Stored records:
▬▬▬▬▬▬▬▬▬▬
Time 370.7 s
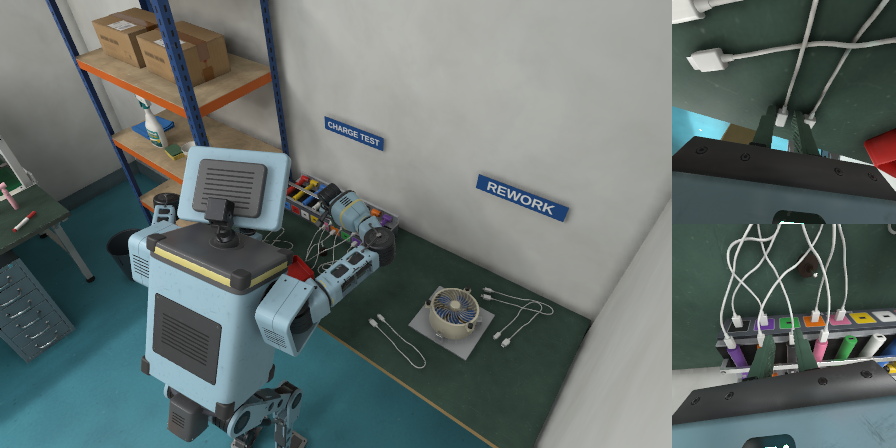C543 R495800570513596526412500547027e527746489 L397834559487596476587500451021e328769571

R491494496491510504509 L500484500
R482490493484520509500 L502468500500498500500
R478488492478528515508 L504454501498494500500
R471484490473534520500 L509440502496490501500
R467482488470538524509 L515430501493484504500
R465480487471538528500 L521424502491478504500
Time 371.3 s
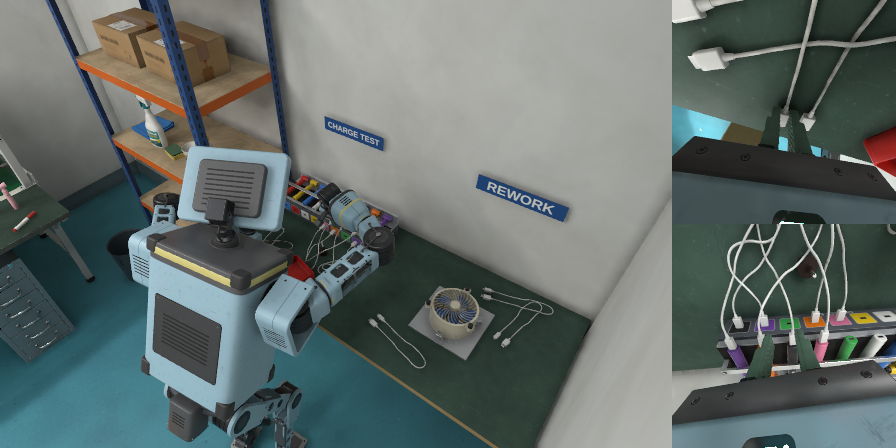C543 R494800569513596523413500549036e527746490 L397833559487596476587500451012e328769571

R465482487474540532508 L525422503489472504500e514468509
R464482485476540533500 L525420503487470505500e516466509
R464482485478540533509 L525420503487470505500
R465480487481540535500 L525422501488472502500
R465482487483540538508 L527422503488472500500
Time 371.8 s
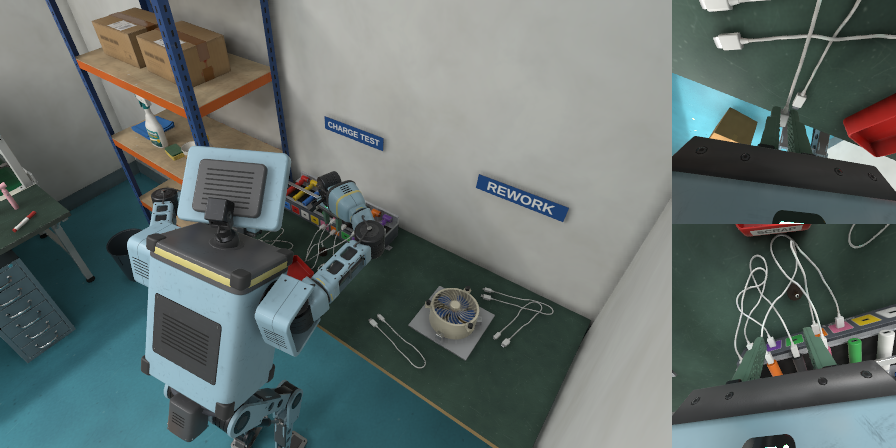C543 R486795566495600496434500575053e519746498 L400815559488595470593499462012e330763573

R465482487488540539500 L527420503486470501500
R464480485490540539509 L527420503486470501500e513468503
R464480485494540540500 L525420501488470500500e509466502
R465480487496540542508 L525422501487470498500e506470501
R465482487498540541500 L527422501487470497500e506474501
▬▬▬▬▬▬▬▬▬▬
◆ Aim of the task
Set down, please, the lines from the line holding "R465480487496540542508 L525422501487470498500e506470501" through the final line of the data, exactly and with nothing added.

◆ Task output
R465480487496540542508 L525422501487470498500e506470501
R465482487498540541500 L527422501487470497500e506474501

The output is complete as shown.